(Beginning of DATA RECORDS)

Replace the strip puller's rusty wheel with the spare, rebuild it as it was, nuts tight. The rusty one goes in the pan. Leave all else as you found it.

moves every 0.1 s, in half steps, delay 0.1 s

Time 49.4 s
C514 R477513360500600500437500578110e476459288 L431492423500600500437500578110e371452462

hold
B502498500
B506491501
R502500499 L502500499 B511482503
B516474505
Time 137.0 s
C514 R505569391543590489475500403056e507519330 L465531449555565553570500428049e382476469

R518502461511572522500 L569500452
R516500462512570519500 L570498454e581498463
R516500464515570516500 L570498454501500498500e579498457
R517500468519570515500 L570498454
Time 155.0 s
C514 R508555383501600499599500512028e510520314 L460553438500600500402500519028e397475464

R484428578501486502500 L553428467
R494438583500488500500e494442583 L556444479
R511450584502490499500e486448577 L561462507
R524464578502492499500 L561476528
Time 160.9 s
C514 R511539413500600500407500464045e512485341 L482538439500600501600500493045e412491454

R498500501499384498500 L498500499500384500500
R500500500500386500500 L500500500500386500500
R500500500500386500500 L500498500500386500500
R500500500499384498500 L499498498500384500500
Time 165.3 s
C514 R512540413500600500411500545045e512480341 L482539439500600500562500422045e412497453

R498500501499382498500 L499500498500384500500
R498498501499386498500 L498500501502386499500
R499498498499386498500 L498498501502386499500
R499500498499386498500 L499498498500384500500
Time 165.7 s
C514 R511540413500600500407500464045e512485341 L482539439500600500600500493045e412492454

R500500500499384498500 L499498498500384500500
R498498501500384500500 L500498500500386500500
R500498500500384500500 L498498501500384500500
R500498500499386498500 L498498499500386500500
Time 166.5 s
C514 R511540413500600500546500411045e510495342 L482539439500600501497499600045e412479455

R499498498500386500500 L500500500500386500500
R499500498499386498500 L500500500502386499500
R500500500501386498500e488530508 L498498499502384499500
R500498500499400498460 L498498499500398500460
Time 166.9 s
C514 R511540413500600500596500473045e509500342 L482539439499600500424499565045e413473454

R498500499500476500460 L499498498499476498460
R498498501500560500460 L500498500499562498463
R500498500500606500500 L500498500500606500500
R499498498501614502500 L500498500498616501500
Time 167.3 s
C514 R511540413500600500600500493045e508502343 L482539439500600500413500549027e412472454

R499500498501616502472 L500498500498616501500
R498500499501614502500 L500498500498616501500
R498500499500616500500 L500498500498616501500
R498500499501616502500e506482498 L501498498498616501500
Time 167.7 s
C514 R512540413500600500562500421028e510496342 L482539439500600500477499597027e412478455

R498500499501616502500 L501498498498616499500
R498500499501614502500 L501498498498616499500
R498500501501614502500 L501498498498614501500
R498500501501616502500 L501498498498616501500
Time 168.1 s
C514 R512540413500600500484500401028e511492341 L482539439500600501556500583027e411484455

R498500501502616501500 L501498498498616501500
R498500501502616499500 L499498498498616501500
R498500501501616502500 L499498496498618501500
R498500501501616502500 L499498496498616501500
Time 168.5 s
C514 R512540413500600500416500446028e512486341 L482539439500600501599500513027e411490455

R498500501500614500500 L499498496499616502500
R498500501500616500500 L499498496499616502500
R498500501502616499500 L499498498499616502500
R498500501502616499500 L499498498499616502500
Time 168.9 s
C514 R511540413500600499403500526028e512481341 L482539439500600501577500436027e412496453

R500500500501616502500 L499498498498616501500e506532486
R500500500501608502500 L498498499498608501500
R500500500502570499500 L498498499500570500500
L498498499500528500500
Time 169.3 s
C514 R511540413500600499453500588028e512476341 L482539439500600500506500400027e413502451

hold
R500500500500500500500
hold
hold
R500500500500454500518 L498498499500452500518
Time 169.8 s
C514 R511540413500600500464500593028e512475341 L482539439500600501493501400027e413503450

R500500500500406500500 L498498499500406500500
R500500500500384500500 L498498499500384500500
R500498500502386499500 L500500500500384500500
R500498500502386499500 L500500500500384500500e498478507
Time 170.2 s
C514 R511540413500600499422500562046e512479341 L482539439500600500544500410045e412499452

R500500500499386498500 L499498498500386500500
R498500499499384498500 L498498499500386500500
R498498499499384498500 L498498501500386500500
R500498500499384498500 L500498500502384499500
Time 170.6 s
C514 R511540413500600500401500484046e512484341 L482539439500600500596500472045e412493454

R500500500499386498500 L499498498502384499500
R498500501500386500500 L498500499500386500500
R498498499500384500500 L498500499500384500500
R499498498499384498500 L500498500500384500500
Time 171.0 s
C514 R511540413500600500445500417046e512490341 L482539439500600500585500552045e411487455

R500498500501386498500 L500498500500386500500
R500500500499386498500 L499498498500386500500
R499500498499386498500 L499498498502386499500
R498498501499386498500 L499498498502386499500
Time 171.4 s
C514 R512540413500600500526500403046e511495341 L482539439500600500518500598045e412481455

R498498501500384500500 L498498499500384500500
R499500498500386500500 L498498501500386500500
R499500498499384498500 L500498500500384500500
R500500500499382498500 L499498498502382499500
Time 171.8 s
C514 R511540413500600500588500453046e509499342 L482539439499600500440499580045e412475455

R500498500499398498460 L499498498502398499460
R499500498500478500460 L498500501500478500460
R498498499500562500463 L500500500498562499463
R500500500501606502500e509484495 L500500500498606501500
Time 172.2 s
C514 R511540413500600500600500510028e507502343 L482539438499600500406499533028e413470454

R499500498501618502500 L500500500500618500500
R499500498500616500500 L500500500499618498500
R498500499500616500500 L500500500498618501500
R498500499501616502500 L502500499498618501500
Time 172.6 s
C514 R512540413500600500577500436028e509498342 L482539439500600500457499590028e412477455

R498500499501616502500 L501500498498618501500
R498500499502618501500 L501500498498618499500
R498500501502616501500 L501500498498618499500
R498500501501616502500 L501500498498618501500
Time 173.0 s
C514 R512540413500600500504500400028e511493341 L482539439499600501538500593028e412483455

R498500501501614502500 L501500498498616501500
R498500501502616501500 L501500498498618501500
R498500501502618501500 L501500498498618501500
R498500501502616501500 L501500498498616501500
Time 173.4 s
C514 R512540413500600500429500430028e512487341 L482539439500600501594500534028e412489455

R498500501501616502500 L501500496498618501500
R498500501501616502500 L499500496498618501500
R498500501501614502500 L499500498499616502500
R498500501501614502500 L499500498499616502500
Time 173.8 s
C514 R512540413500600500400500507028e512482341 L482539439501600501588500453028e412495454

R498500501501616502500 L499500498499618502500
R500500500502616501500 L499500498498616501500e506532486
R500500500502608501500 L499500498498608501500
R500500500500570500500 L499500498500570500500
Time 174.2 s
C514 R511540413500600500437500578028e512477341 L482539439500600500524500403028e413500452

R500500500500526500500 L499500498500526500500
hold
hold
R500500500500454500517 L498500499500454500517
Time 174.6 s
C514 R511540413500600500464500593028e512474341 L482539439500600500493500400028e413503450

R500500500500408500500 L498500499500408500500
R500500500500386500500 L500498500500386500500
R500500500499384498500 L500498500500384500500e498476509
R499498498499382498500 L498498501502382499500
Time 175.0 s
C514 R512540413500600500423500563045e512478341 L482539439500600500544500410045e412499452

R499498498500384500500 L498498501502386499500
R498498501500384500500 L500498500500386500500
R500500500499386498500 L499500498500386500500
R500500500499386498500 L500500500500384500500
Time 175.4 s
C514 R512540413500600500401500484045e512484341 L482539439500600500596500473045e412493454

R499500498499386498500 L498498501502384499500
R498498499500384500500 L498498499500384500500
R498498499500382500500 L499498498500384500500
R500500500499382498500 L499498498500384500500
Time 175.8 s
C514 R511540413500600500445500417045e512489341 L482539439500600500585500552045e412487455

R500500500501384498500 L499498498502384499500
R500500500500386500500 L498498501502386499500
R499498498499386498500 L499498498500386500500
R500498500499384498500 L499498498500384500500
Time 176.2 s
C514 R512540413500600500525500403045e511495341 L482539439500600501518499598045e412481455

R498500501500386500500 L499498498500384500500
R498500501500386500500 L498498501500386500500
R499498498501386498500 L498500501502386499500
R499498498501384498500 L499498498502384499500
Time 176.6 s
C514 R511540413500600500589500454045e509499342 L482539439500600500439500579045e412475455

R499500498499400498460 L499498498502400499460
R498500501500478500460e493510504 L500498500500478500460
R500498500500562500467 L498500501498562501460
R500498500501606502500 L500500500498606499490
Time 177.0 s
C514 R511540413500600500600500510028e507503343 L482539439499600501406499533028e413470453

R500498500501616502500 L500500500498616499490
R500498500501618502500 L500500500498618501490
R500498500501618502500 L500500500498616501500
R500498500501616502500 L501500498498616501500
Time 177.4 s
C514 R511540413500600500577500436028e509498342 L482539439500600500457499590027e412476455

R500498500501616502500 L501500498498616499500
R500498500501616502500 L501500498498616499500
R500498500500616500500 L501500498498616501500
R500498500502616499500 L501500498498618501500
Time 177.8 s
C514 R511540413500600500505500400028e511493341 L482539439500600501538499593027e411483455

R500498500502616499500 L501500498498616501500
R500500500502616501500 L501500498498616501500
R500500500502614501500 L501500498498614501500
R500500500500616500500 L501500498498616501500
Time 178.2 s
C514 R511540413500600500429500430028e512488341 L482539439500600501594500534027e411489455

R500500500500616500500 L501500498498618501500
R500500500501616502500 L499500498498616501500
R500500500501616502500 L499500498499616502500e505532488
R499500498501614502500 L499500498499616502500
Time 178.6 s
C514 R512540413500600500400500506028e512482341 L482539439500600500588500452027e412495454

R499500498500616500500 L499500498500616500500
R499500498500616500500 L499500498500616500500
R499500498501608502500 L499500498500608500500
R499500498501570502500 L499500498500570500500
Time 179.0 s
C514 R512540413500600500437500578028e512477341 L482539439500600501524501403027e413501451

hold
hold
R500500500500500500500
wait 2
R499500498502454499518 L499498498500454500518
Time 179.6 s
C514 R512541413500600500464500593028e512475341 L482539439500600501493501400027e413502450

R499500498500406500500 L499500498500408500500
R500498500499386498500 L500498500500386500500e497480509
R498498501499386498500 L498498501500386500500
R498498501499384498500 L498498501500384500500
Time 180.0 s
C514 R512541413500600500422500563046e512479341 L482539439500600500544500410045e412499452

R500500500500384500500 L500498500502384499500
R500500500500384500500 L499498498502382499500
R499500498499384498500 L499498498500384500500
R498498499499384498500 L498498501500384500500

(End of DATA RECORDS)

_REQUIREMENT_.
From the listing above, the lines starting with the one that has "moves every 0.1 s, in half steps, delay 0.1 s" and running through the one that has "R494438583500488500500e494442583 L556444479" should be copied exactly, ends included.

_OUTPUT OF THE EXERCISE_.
moves every 0.1 s, in half steps, delay 0.1 s

Time 49.4 s
C514 R477513360500600500437500578110e476459288 L431492423500600500437500578110e371452462

hold
B502498500
B506491501
R502500499 L502500499 B511482503
B516474505
Time 137.0 s
C514 R505569391543590489475500403056e507519330 L465531449555565553570500428049e382476469

R518502461511572522500 L569500452
R516500462512570519500 L570498454e581498463
R516500464515570516500 L570498454501500498500e579498457
R517500468519570515500 L570498454
Time 155.0 s
C514 R508555383501600499599500512028e510520314 L460553438500600500402500519028e397475464

R484428578501486502500 L553428467
R494438583500488500500e494442583 L556444479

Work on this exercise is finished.